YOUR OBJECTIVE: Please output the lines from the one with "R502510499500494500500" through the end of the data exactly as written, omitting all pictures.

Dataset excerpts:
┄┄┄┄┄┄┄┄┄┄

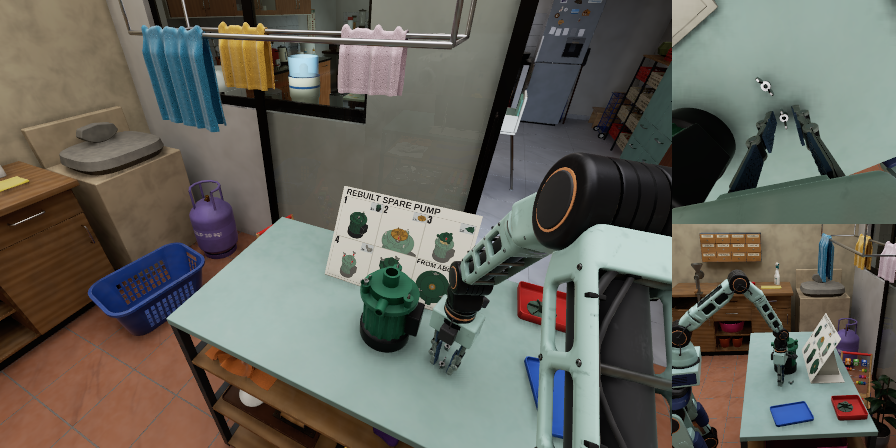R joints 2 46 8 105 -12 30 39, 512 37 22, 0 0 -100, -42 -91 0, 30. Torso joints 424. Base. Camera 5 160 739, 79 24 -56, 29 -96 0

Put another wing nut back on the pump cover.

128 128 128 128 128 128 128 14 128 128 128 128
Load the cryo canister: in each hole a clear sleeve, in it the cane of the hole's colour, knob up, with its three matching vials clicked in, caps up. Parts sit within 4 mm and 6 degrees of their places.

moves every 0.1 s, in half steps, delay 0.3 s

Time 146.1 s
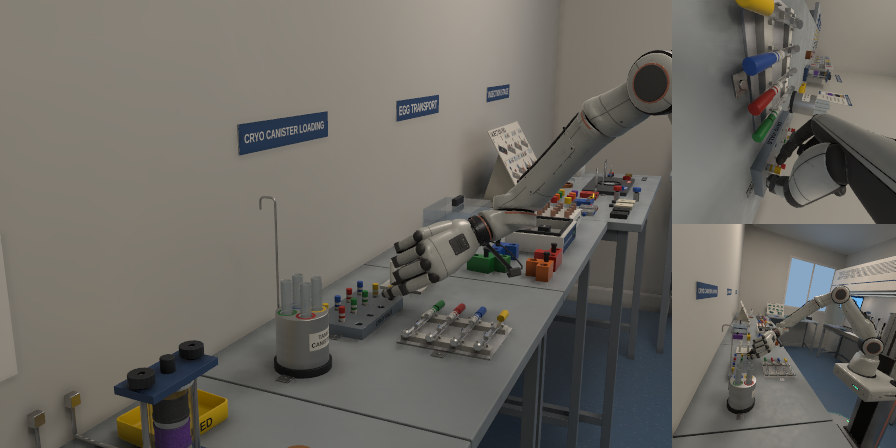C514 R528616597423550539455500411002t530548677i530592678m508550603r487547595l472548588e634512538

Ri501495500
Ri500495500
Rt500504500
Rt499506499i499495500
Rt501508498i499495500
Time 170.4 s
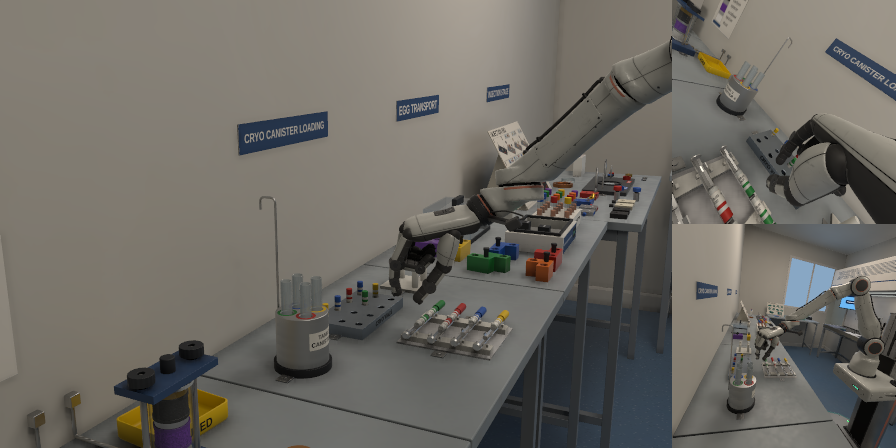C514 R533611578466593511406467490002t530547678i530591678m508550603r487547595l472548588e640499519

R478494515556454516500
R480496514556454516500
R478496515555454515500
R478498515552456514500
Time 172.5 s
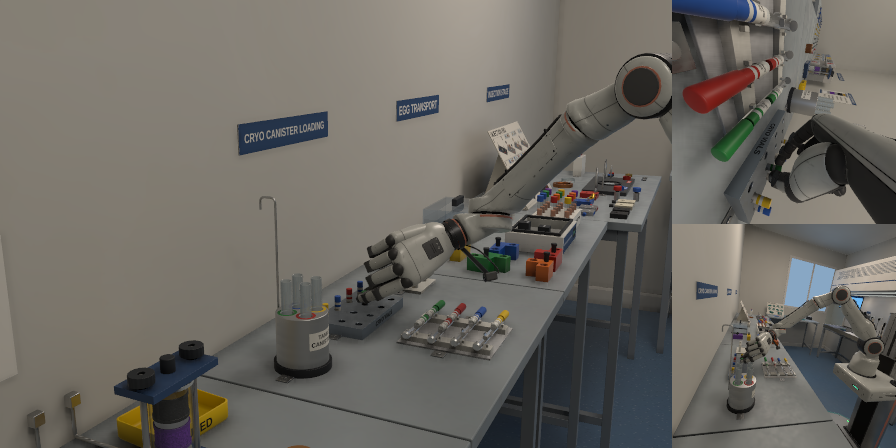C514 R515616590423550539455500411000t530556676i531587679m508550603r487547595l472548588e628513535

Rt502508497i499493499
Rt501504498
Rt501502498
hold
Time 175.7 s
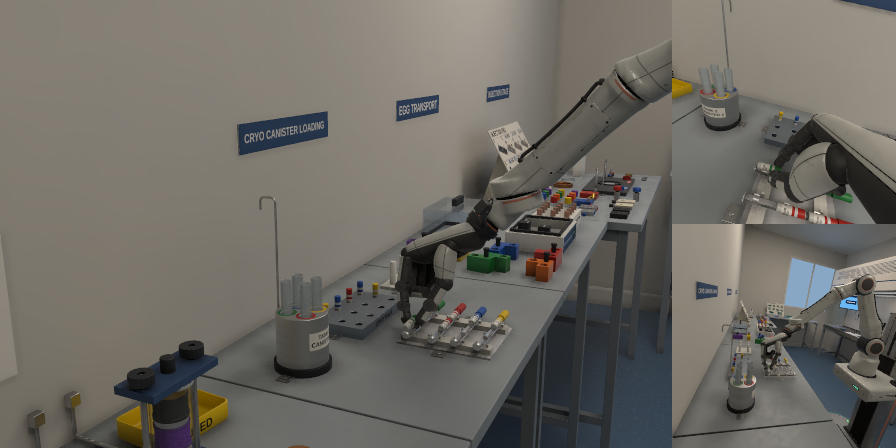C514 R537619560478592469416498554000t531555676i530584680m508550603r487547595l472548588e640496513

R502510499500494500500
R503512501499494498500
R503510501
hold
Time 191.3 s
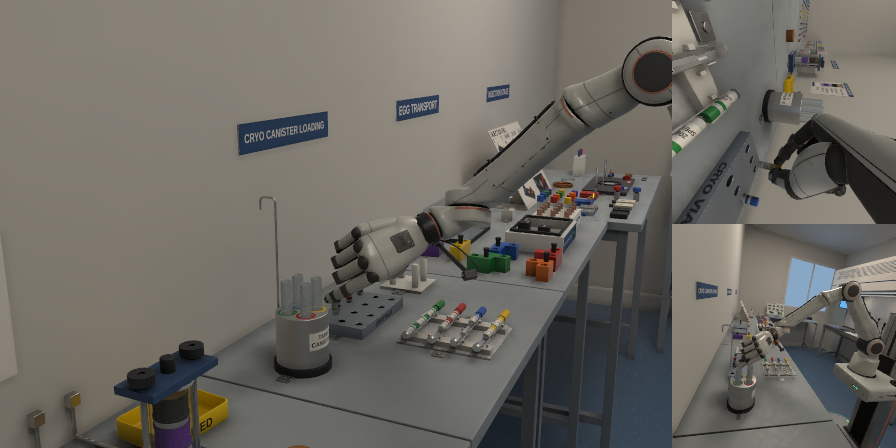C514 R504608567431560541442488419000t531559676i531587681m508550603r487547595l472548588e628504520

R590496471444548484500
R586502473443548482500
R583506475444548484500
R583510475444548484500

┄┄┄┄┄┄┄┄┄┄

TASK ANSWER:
R502510499500494500500
R503512501499494498500
R503510501
hold
Time 191.3 s
C514 R504608567431560541442488419000t531559676i531587681m508550603r487547595l472548588e628504520

R590496471444548484500
R586502473443548482500
R583506475444548484500
R583510475444548484500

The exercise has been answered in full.